This post will cover configuring the vCenter and VUM databases (using SQL Server 2008 R2), and the vCenter DSN. This must be done prior to starting the vCenter installation, as one of the first prompts is selecting the vCenter DSN, which must be tied back to a database in SQL server.
Let's get started creating the vCenter and VUM databases, then the vCenter DSN.
1. On your vCenter server you must install the appropriate SQL Native Client. The ODBC configuration uses the Native Client to communicate back to your SQL server. Since vCenter requires a 64-bit server you need the 64-bit native SQL client. If you followed my blog post here to create a SQL 2008 R2 SP2 slipstream media, you can find the SP2 native client at this path: \SP\1033_enu_lp\x64\setup\x64\sqlncli.msi.Or if you didn't make slipstreamed media you can download the 64-bit Microsoft SQL Server 2008 R2 SP2 native client from here.
2. Install the SQL Server 2008 R2 native client on your vCenter server using all default values.
3. On your SQL 2008 R2 server you need to create the vCenter and VUM databases. I've included a sample script below that does the trick. Of course you will need to modify the vCenter service account name, database names and paths to suit your environment.

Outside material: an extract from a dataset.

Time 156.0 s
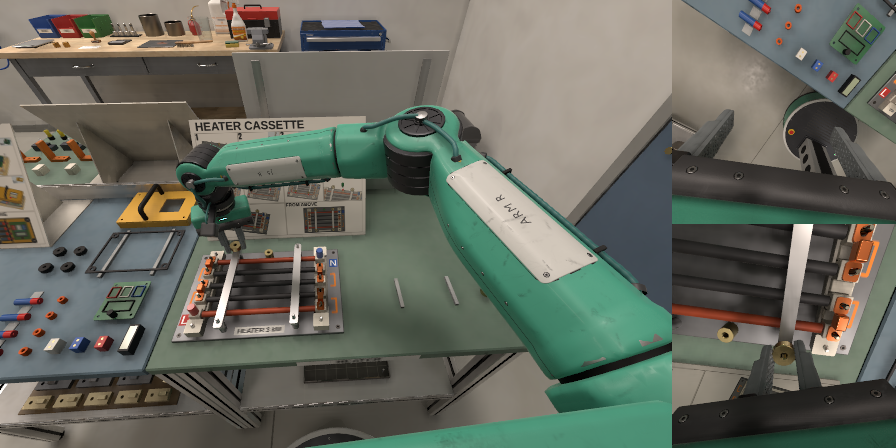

Cut and paste the script into SQL Server Management Studio and execute it. If you use the same service account here as you did for the SSO installation you can either comment out the CREATE LOGIN statement below, or just ignore the warning when you run the script since the login already exists. No harm done trying to add a login that already exists.
----
/* Creates vCenter server and VUM databases. */
/* Change login name to vCenter service account */
EXEC('CREATE LOGIN [contoso\svc-vctr02-001]FROM WINDOWS')
USE MSDB
EXEC sp_grantdbaccess 'contoso\svc-vctr02-001'
EXEC sp_addrolemember db_owner, 'contoso\svc-vctr02-001'
USE master
create database "D001-vCenter Server"
on
( name = 'D001-vCenter Server',
filename = 'K:\Microsoft SQL Server\MSSQL\Data\D001-vCenter_Server.mdf',
size = 10000MB,
filegrowth = 1000MB )
log on
( name = 'D001-vCenter Server log',
filename = 'L:\Microsoft SQL Server\MSSQL\Data\Logs\D001-vCenter_Server.ldf',
size = 200MB,
filegrowth = 20MB )
COLLATE SQL_Latin1_General_CP1_CI_AS;
create database "D001-vCenter VUM"
on
( name = 'D001-vCenter VUM',
filename = 'K:\Microsoft SQL Server\MSSQL\Data\D001-vCenter_VUM.mdf',
size = 250MB,
filegrowth = 25MB )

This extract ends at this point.